Die Vorteile der Kleinstformate
Ein entscheidender Vorteil von kleinen Beträgen ist, dass sie zur Disziplin zwingen. Wer 5.000 Euro statt 50.000 aufnimmt, plant sorgfältiger, wofür er das Geld nutzt. Das Risiko ist gering, die Rückzahlung ist machbar.
Zudem sind kleine Finanzierungen besser an die Gegebenheiten der modernen Geschäftswelt angepasst. Unternehmen hatten früher einen Investitionszeitraum von mehreren Jahren im Voraus. Heutzutage ist alles schneller, flexibler und unsicherer. Es ist sinnvoller, kurzfristig Liquidität zu holen, anstatt sich langfristig zu verschulden.
Die KfW-Studie belegt ebenfalls: Eine Vielzahl von Unternehmern erreicht ein höheres Alter. Mehr als 50 % der mittelständischen Unternehmer sind inzwischen über 55 Jahre alt. In der Nähe des Rentenalters oder der Übergabe möchte man keine großen Kredite mehr aufnehmen. Kleine, anpassungsfähige Lösungen sind da geeigneter.
Die Rückseite
Selbstverständlich bringt die Kredit-Abstinenz auch Nachteile mit sich. Um große Transformationsprojekte – wie die Digitalisierung, Nachhaltigkeit oder die Entwicklung neuer Geschäftsmodelle – erfolgreich umzusetzen, sind oft höhere Investitionen nötig, als man mit Eigenmitteln stemmen kann.
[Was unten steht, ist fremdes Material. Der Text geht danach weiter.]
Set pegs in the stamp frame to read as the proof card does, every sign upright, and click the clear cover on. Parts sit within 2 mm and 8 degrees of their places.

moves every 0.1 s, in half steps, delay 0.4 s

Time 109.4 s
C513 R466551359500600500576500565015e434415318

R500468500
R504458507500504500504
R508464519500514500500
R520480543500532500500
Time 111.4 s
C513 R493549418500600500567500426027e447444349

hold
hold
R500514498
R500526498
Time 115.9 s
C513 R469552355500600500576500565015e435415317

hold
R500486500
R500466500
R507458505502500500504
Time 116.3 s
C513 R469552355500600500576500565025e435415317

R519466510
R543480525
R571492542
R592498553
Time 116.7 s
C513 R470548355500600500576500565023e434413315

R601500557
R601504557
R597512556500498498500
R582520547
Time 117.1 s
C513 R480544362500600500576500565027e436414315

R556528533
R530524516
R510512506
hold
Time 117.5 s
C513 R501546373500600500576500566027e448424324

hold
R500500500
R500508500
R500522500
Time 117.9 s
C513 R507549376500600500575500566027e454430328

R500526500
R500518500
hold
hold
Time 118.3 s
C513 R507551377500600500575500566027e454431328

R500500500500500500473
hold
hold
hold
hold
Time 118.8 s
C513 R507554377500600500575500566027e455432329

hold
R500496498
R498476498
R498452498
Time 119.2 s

Wer grundsätzlich auf Fremdkapital verzichtet, könnte wertvolle Investitionschancen verpassen.
Die KfW gibt zu bedenken: Unternehmen, die aus Prinzip keine Kredite aufnehmen, könnten langfristig ihre Wettbewerbsfähigkeit gefährden. In Zeiten grundlegender wirtschaftlicher Veränderungen sind manchmal größere finanzielle Schritte erforderlich.